Appeal from the Circuit Court of Cook County; the Hon. WILLIAM J. WIMBISCUS, Judge, presiding. Judgment reversed and cause remanded with directions.

MR. PRESIDING JUSTICE SCHWARTZ DELIVERED THE OPINION OF THE COURT. This is an appeal from a summary judgment entered in favor of defendants. Plaintiff brought suit as the beneficiary of an insurance policy issued by defendant Monumental Life Insurance Company (hereinafter referred to as the company) on the life of her husband John J. Walsh, Jr. For reasons which will later appear, she joined as defendant one Walter Herald, alleged by her to be the agent of the company.

Section 57(3) of the Civil Practice Act (Ill Rev Stats, c 110, § 57(3) (1963)) provides that a summary judgment or decree sought shall be rendered forthwith if the pleadings, depositions and admissions on file together with the affidavits, if any, show there is no genuine issue as to any material fact and that the moving party is entitled to a judgment or decree as a matter of law. We will therefore first examine the pleadings to determine the issues involved.
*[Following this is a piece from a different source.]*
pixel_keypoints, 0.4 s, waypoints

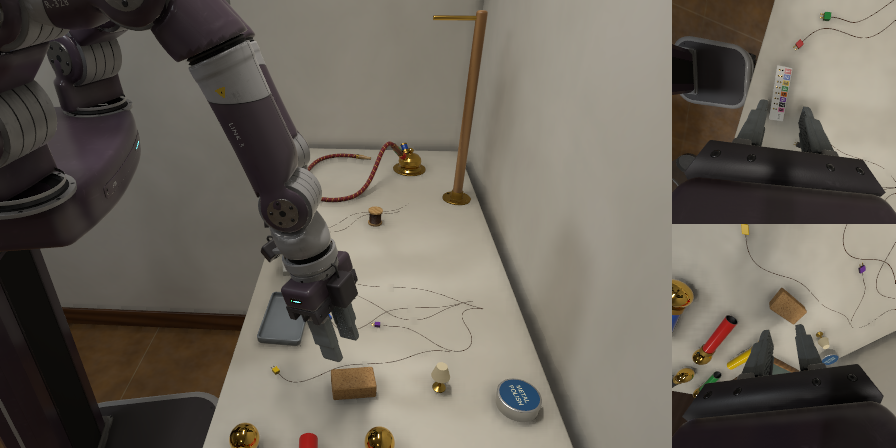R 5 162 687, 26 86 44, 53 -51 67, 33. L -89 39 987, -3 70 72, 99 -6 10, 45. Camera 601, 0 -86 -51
The facts set forth in the complaint follow. On or about February 1, 1961 the company by its agent Walter Herald sold John J. Walsh, Jr. a policy in the face amount of $5000 in which Virginia Delrio Walsh, plaintiff, was named as beneficiary. The monthly premium was $9.89, payable on the first day of each month. On or about May 4, 1961 the insured, by his mother and agent, Agnes Walsh, forwarded to Walter Herald a money order for $10 in payment of the April monthly premium due on the policy, together with a note reading: "Lefty [defendant Walter Herald], here is the payment for my insurance. . ." or words to that effect. The money order was received by Herald and deposited by the company on or about May 11, 1961. Sometime thereafter Herald wrote to John J. Walsh, Jr., acknowledging the payment and advising him that he had a credit of eleven cents, that being the difference between the $10 received and the premium, $9.89. On or about May 28, 1961, while the policy was in effect, John Walsh was killed by gunshot wounds and as a consequence, the company became liable for $15,000, $5000 for the face amount of the policy and $10,000 under an accidental death provision.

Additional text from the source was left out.